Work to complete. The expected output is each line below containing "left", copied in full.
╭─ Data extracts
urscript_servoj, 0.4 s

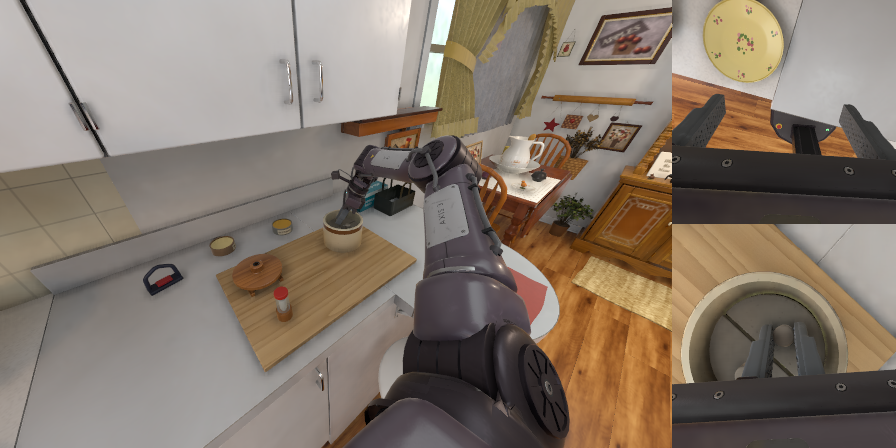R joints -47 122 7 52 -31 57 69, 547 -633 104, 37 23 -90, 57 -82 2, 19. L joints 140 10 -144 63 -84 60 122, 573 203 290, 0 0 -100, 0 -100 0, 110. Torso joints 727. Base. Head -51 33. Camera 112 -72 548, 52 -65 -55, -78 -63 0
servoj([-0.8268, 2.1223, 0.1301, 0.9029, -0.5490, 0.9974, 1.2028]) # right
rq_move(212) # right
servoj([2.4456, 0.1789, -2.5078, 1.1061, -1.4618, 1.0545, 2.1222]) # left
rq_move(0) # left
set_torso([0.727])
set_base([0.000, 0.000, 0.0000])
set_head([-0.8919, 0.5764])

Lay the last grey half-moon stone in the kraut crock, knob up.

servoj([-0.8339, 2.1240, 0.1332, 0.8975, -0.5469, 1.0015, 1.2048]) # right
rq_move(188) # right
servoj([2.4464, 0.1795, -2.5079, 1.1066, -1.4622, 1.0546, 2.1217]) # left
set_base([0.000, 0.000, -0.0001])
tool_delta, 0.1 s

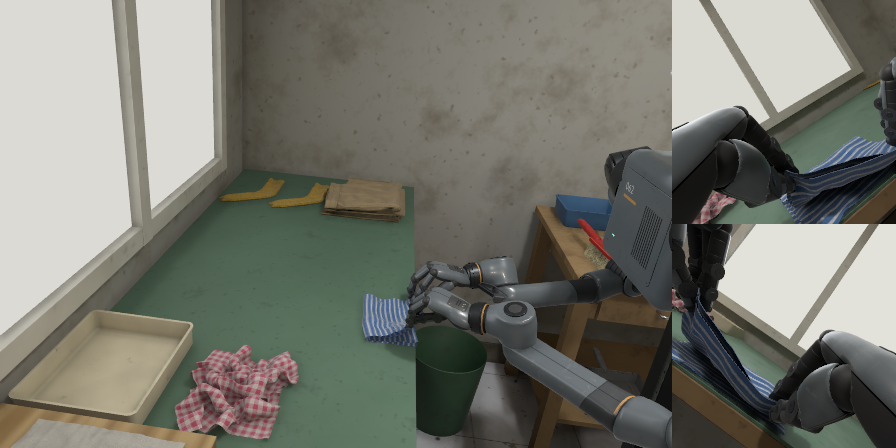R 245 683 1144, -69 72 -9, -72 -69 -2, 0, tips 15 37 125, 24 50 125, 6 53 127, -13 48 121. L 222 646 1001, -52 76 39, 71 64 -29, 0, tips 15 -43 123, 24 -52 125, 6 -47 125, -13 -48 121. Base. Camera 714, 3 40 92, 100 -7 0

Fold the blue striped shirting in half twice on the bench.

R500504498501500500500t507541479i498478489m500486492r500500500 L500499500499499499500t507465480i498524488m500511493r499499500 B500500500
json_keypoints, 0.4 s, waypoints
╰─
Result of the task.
servoj([2.4456, 0.1789, -2.5078, 1.1061, -1.4618, 1.0545, 2.1222]) # left
rq_move(0) # left
servoj([2.4464, 0.1795, -2.5079, 1.1066, -1.4622, 1.0546, 2.1217]) # left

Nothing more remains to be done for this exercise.